Yaşları otuzun üzerindeki televizyon tutkunları hatırlayacaklardır: Seksenli yıllarda tek kanallı TRT ekranında bir yarışma programı vardı. Aslında yarışmadan ziyade, sessiz sinema tarzındaki bir ocak başı oyunu olan bu eğlence programının değişmez sunucusu Erkan Yolaç’tı. Hafızam beni yanıltmıyorsa, seyircinin ilk kez enteraktif olarak gösteriye katıldığı bu yarışmayı Erkan Yolaç televizyondan önce gazinolarda sunuculuk yaparken başlatmıştı. Assolisti anons etmeden önce hoplaya zıplaya sahneye çıkan ünlü sunucu, seyircilerin arasından bir gönüllüyü İzmir Marşı eşliğinde yanına alır, kurbanına altmış saniye içinde istemi dışında yasak kelimeyi söylettikten sonra da Mehter Marşı eşliğinde yerine oturturdu. Kural çok basitti: Sunucunun sorduğu sorulara ‘evet’ ya da ‘hayır’ denmeyecekti. Bu iki kelimeden birini kullandığında yarışmacı oyunu kaybediyordu. Kazanın ödülüyse bir şişe köpüklü şarap, ya da bir kese kâğıdı dolusu Çorum leblebisi olurdu…

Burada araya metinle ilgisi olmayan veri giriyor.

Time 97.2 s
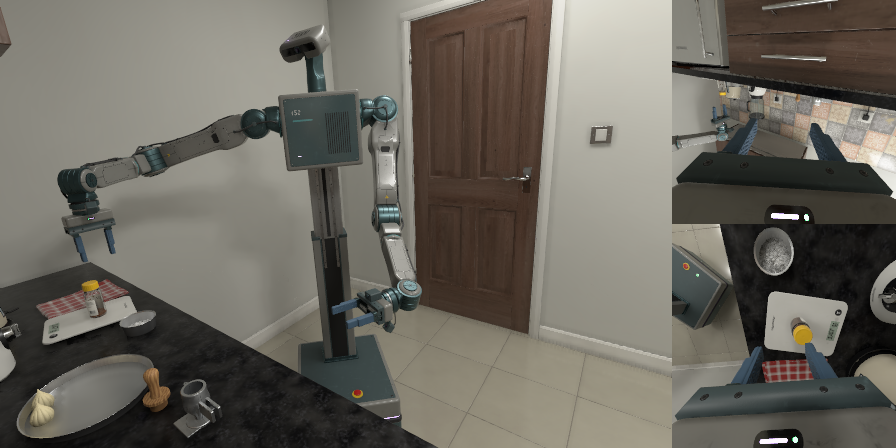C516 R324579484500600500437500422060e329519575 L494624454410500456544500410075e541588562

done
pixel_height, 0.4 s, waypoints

O yıllarda pek çok ev-aile toplantısında Erkan Yolaç’ın yarışmasını taklit ederek eğlenmek modaydı. Ama Erkan Yolaç laf cambazlığının öylesine bir ustasıydı ki, bırakın amatörleri, profesyonel sunucular dahi onun eline su dökemiyordu. Sorularını nefes aldırmadan peş peşe sıralıyor, yarışmacının verdiği yanıtı hızla tekrarlayarak kafası karışan kurbanının bir dakikalık süre zarfında ağzından mutlaka ‘evet’ sözcüğünün çıkmasını sağlıyordu. Kimi zaman bir yarışmacıkendisini kasıp ‘evet’ dememeye aşırı şekilde yoğunlaştığında, bu kez de usta sunucunun ‘hayır’ tuzağı devreye giriyordu. Ama gerçek şuydu ki, yarışmacıların büyük çoğunluğu şanslarını ‘evet’ diyerek kaybediyorlardı. ‘Hayır’ diyenler her daim azınlıktaydı.

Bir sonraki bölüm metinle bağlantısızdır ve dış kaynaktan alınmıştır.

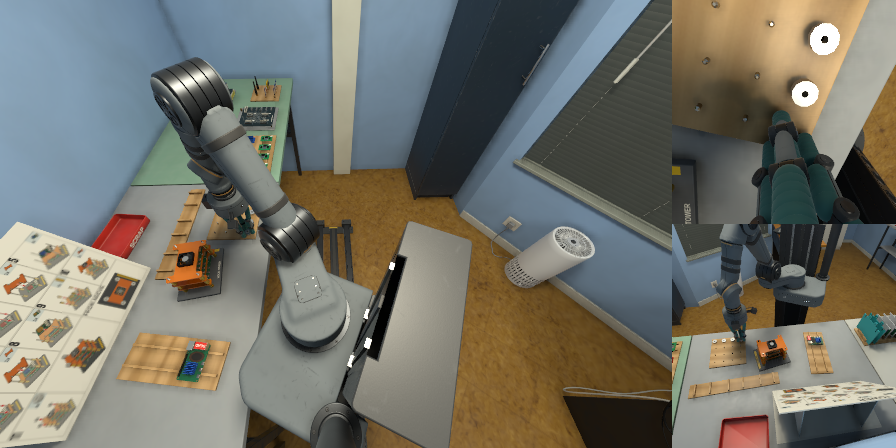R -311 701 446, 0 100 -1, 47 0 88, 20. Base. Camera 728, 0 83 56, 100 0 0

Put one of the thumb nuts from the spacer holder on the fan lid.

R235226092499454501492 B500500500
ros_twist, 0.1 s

Oysaki gerçek hayatta yukarıdaki durum ironik bir şekilde tersine dönüyor. ‘Evet’ diyenlerin ‘kazanmaya’ daha yakın oldukları bir dünyada yaşıyoruz. ‘Hayır’ demenin neticesinde kaybedenler, nedense ‘evet’ deyip de kaybetmiş olanların sayısından daha fazla. Hemen itiraz etmeyin lütfen, yanılıyor olabilirim; elimde bu tezi doğrulayacak bilimsel bir kaynak ya da herhangi istatistikî veri bulunmuyor. Sadece kişisel deneyim ve gözlemlerimi sizinle paylaşıyorum.

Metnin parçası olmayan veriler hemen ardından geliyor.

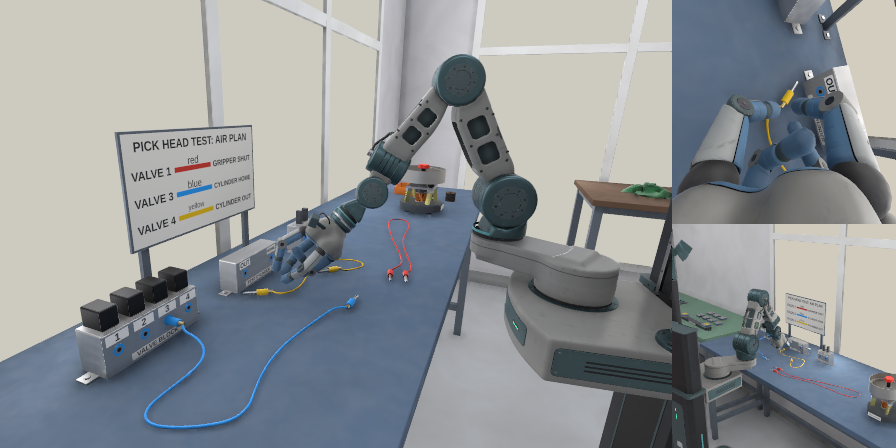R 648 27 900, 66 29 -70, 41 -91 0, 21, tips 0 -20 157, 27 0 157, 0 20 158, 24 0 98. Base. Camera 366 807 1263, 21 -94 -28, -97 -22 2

Gelelim bu yazının konu başlığı olan kendi ‘evet’lerime:
Ne yalan söyleyeyim, geçtiğimiz yıllarda pek öyle baskı - zulüm filan görmedim. Bu yaşımdan sonra da yeni maceralara atılmayı hiç arzulamıyorum. Hayatımda büyük değişiklikler istemediğim için de evet demeyi düşünüyorum;
Doğrudur, son otuz küsur yılda fazlaca söz hakkım olmadı, ama bu tarihten sonra olacağını da sanmıyorum. Ne kadar konuşursam başımı o denli derde sokacağımı hayat tecrübemle öğrendim. İyisi mi susmak ve sadece evet demek;
Kadın-erkek eşitliğine inanmıyorum. Pek çok alanda erkekler kadınlardan üstün görünseler de eşitlik konusu her zaman tartışmaya açık olacaktır. Hayatımın altüst olmaması için evet diyeceğim;
Çok şükür kurulu bir düzenim var. Evde aşım pişiyor, odam temizleniyor, çamaşırlarım yıkanıyor. Dilediğim zaman yurtdışına çıkıp gezebiliyor, ailecek tatile, yemeğe, tiyatroya, sinemaya, alış-veriş merkezine falan gidebiliyoruz. Yaşam düzenimin bozulmaması için evet diyeceğim;
Karşılıklı anlayış ve empati çok önemlidir. Anlaşıldığımı anlıyorum. Evet, evet, evet!
Öyle aşırı özgürlükler istemek gibi bir derdim de yok. Tüm toplumsal örgütlenmem, haftada bir oyun arkadaşlarımla briç kulübünde, arada bir de karikatürcü dostlarımla meyhanede buluşmanın ötesine geçmiyor. Bu toplantılara engel olunmadıkça elbette evet diyeceğim;
Seviyorum! Aşk gelip geçicidir derler, kabul ediyorum ama geçip giderken derin izler bıraktığı da ayrı bir gerçektir. İşte o izler bende sevgi olarak yer etmiştir. Sevdiğim için evet diyeceğim!
Uzun lafın kısası, siz bu satırları henüz okurken, biz çoktaaan sevgili karımla birlikte, bundan tam otuz beş yıl önce, 14 Ağustos 1975 tarihinde balayımızı geçirdiğimiz dünyanın en eski ve en güzel kentlerinden İzmir’in pencereleri Kordon’a bakan ünlü otelinde, bir kez daha karşılıklı ‘evet’ diyerek nikâh tazelemiş olacağız. Ne yani? Siz başka bir şey mi bekliyordunuz?